After that hike I swore off all other hikes for the rest of the trip. We did walk the ten steps to the Sanddune Arch. But mainly we drove around and took pretty pictures out the windows.
We didn’t stay too long. We did, however, demolish an entire bag of red Doritos. And I didn’t even care.
Still we drove around taking more pretty pictures out our windows.
As we were leaving we were both really glad we’d gotten there so early because the line to get into the park was unreal.
A few minutes down the highway we were turning off to head towards Island in the Sky. The road to get there took about thirty years, and when we did get there there weren’t any hikes, which I thought was weird (not that I wanted to do any). We did one that was less than half a mile round trip. Billy had to convince me to even do that much. But it was worth it to see this beauty. The Mesa Arch.
This part of the park wasn’t my favorite. There wasn’t much to do. All they had were overlooks. Which were pretty, but I think I have to hike it and experience it to really appreciate it.
The views of the never-ending lands full of these canyons were pretty cool though. I thought it looked like the land was decaying, like some nasty bacteria was eating and rotting away the flesh of the earth.
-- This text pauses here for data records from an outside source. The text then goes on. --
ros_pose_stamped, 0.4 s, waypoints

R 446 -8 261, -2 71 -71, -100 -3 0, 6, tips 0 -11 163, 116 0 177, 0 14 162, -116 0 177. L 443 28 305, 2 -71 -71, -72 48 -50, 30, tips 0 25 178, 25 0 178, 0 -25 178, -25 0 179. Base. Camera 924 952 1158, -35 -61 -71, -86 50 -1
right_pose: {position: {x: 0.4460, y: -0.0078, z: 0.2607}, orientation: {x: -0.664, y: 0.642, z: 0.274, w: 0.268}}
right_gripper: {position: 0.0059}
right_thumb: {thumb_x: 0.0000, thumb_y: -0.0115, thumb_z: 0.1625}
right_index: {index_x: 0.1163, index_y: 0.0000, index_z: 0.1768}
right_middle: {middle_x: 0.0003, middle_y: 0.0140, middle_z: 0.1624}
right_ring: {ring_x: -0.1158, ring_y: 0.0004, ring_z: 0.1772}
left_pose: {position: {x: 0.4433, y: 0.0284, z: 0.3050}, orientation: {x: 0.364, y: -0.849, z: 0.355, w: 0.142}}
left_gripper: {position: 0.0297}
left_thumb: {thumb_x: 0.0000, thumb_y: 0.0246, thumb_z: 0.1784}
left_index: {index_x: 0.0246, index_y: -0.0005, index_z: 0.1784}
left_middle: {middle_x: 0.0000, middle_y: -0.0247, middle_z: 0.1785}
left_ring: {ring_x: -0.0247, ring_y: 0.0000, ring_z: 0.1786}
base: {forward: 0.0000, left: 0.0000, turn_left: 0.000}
We spent less than an hour there and headed home. The car ride was really fun because we were both kind of going crazy. And then we pulled up to Hillary’s apartment and took the most wonderful showers ever.
So that’s the end of our little southern Utah trip. It’s funny, because while we were still in school I had these grand notions of going to Europe to celebrate both of us graduating. I kept trying to convince Billy because I really wanted to go, but he kept giving me the same answer over and over. “Why would you want to travel half way around the world to see things when we haven’t even seen the things that are only a few hours away from us.”
And it’s so true. These places were beautiful. Grand. Magnificent, resplendent, glorious, monumental, awe-inspiring, majestic. Just because it might not seem as exotic or cultured as a trip to Ireland or Australia doesn’t make the places of America of any less value, because they are worth it. In fact, people from all over the world were at these parks that we visited! It’s sad that we so often overlook our own beautiful country because it’s not as “exciting.” I truly appreciate national parks a lot more than I think I’ll ever be able to appreciate any great cathedral in some other country (don’t get me wrong though, I still really really really want to see those). I don’t know if there are many other places that you can experience quite like a national park. You become a part of them, part of their history. And they change you, and become a part of you. It is a beautiful, transformative thing. And it’s something I wouldn’t trade for anything.